At his suggestion, her gaze flew to his massive member. Did he mean that she could…that they could do this simultaneously ? The image from the book flashed across her mind’s eye. Before she could lose her nerve, she inched forward, circling her fingers around his shaft. His cock was so hard that she had to pry it from the ridges of his abdomen. The head was red and swollen, lustrous with his essence.
Leaning forward, she licked the dripping tip.
“That’s it, sweetheart,” he rasped. “Suck me.”
With a hum of excitement, she did. He was delicious—salty and male, so hot and hard in her mouth. His earthy words of encouragement, muttered against her own quivering flesh, emboldened her. She took him deeper, urged on by his guttural praise.
“What a hungry little nymph I married.”
Delirious with desire, she wriggled against his mouth as he slid inside her own. He pushed her forward, impaling her mouth on his spear even as he filled her with his tongue. She pumped his shaft, sucking and sucking as he ate her pussy.
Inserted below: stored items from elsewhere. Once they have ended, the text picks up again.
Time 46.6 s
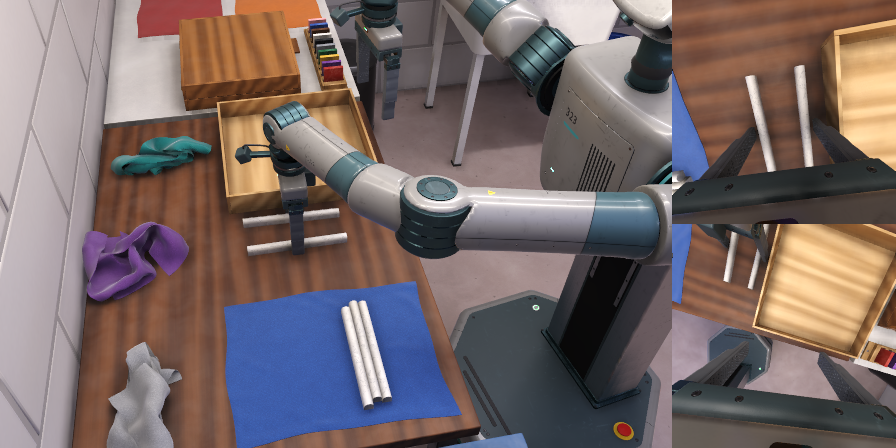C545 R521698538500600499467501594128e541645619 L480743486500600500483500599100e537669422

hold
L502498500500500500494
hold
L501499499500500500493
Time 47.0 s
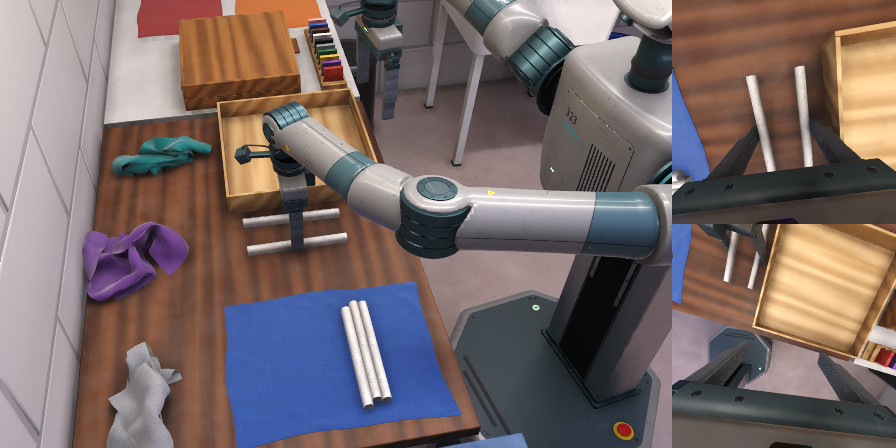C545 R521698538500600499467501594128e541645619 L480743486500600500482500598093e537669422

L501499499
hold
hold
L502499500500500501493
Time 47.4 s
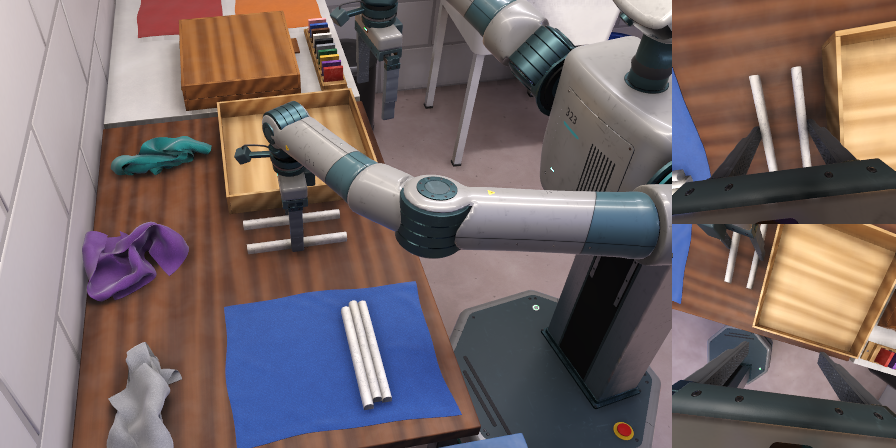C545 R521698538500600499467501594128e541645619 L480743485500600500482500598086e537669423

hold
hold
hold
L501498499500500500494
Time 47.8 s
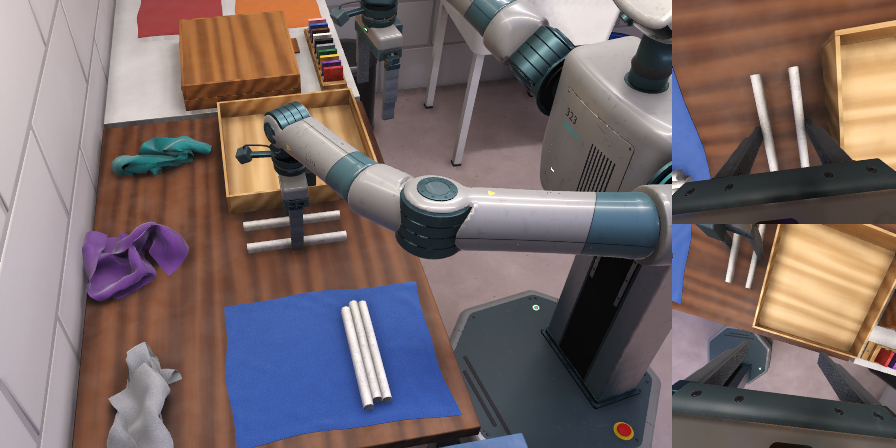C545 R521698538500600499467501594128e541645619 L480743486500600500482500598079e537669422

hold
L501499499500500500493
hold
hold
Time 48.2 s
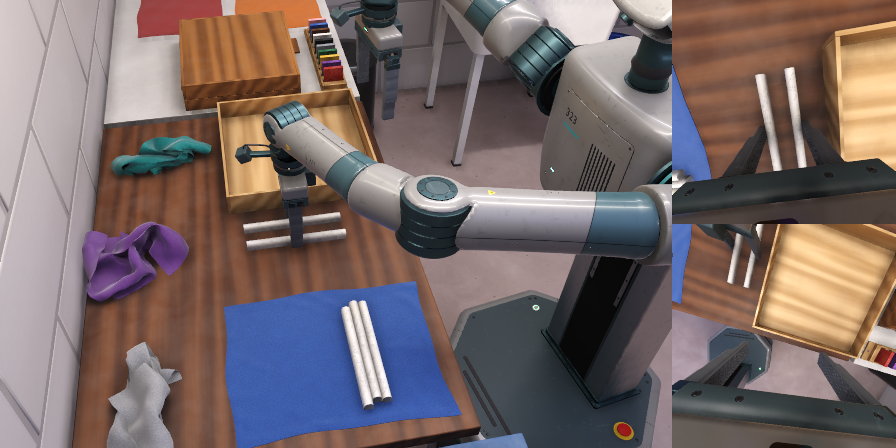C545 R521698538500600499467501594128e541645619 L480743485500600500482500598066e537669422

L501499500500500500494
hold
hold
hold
The pleasure built and built, and when she felt his finger breach her forbidden entrance, she let out a squeak.
“All mine, remember?” he said thickly. “Even here.”
What he was doing felt too naughty, too good. With feverish abandon, she cupped his stones, and his growl spilled like honey through her veins.
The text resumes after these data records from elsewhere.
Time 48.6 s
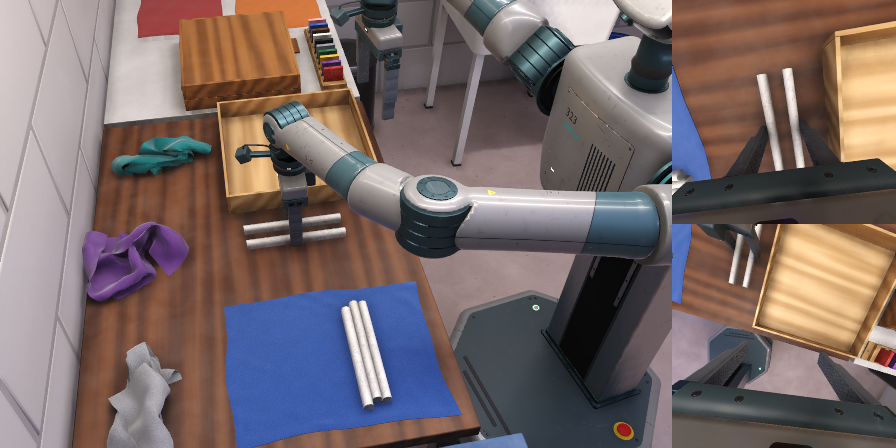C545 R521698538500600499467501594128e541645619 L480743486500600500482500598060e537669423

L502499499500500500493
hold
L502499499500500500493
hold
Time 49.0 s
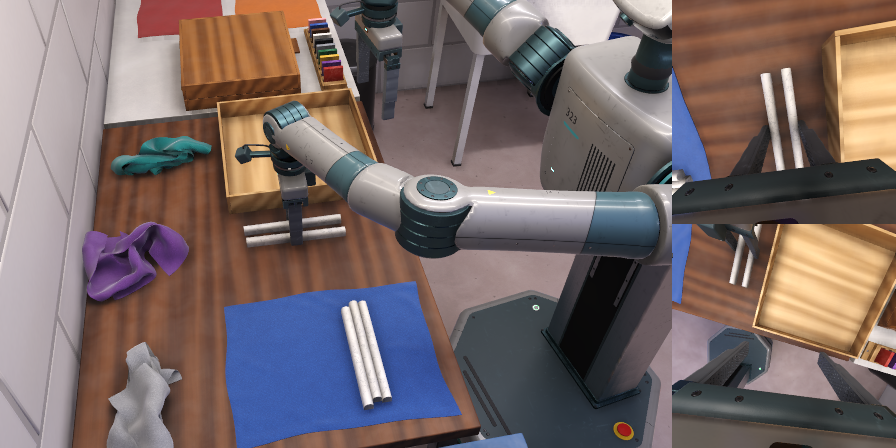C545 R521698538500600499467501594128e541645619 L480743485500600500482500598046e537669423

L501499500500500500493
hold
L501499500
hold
“You have the sweetest touch,” he gritted out. “The sweetest mouth…”
She tried to take more of him as her pleasure reached a zenith.
“ Christ. Move, Gigi. Or I’ll spill in your mouth?—”
The notion was enough to send her over. She pulled him from her lips with a pop , pumping his shaft with jerky movements as ecstasy rolled through her. A heartbeat later, he roared and exploded…thick, milky fluid jetting from him. It splattered her cheeks, chin, and lips, and she reveled in his hot pleasure. She nuzzled his still-hard cock while he kissed her thigh. They rocked together, taking and giving, until the crisis passed.
Afterward, they lay face-to-face.
“I didn’t shock you, did I?” he asked.
“Which part are you referring to?” She felt oddly lighthearted. “The fact that I married a duke’s heir, or what we just did?”
He laughed.
“I should have known you had hardy sensibilities.” His eyes brilliant, he ran his thumb over her bottom lip. “If I live to be a hundred, duchess, I will never have enough of you. You are my deepest fantasy…and more.”